Saying Goodbye to Singapore on a Sungei Kadut Bike Ride
Photography by Feline Lim.

In my younger and more vulnerable years, I thought I had it all figured out. 

I’d imagined a life for myself where I had the freedom to come and go as I pleased. And my wish came true. Over the past decade, this nomadic mindset has led me to live in dozens of cities around the world, and taken my wife and I on many adventures.

Which is why the decision to leave Singapore during the “Stabilisation Phase” should have been an easy one. I had seen all there is to see here on the Little Red Dot. Been to all the places, and interviewed people I wouldn’t have otherwise gotten the chance to meet. 

What did I learn from my Singapore experience? What did it mean in the end? What grand,  sweeping, plagiaristic statement could I make about my time here?

With my departure imminent, I went on one last bike ride through Sungei Kadut to find out.

1. The ulu-ness of Sungei Kadut 

Sungei Kadut is the last place left on main island Singapore that I’d never set foot on. 

Since joining RICE and moving to Singapore in March 2020, two weeks before the circuit breaker, I’ve covered everything from work culture to fungal culture. In my boredom, I stayed overnight at Kranji and walked 12 KM to Tuas. Unwittingly, I’ve written a novel about this city, and am finally on the cusp of running out of things to say. By cycling to the furthest point in Sungei Kadut, with Malaysia just across the water, I may have finally reached my limit. 

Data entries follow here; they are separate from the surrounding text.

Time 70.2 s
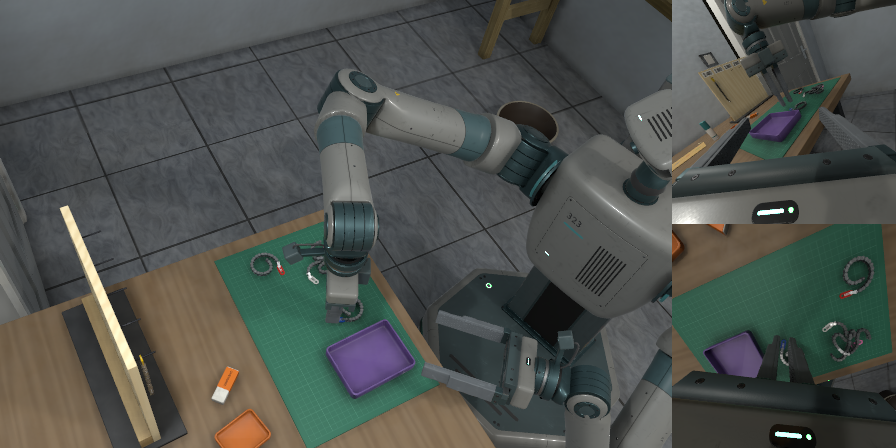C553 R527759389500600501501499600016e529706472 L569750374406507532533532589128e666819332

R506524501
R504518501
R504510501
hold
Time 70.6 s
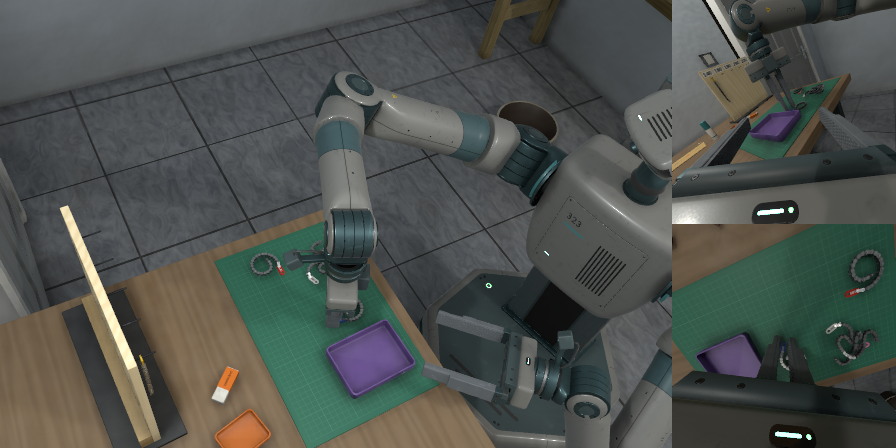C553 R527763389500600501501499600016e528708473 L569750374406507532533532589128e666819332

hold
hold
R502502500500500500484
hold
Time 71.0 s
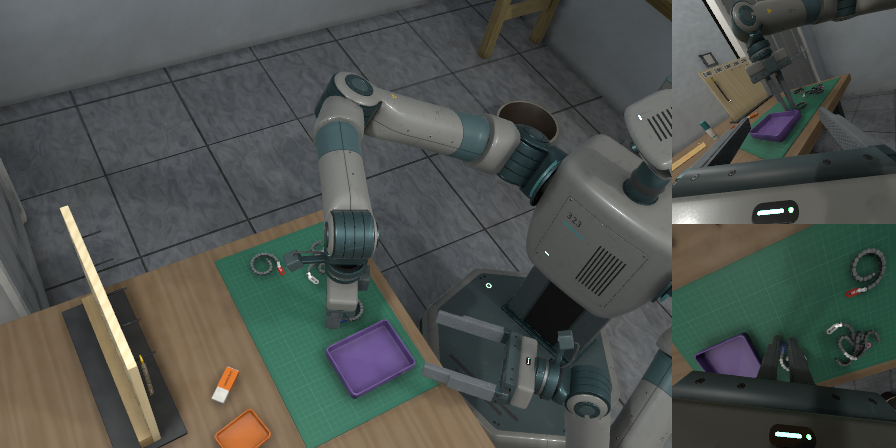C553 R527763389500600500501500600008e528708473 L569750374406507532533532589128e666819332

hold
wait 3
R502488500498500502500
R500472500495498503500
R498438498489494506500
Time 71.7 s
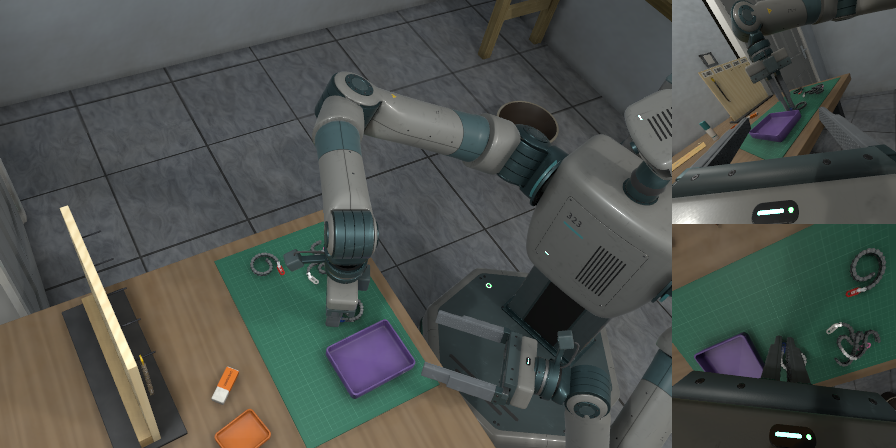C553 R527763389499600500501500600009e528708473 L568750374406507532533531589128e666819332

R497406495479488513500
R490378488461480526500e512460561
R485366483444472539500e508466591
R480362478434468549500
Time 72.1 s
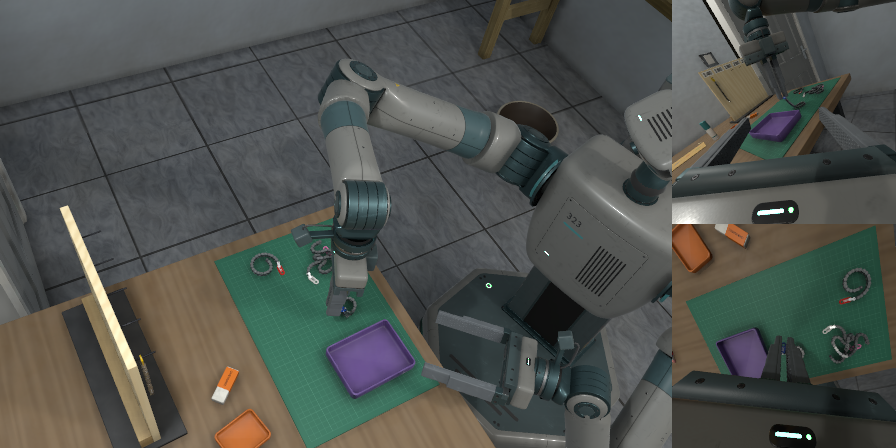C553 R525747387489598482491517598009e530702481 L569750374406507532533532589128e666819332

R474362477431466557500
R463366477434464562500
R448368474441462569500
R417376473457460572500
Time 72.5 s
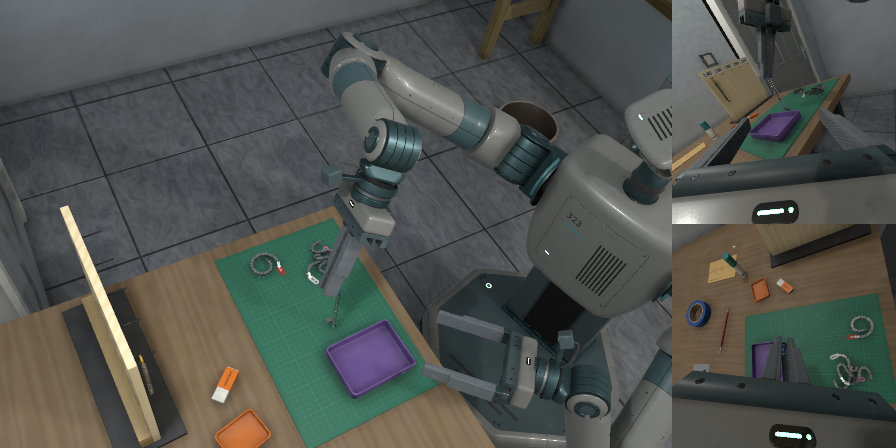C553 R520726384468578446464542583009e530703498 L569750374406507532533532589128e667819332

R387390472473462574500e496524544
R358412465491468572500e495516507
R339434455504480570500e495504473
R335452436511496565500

Feline is my photographer for the trip. Being on different teams, we had never worked together before, but I’d long admired her methodical approach to her work. In any case, this girl is not so simple. I can never tell what she’s thinking at any given moment. She mulls things over for a full five seconds longer than the average person before she speaks. 

“Methodical,” she says, as if measuring that word.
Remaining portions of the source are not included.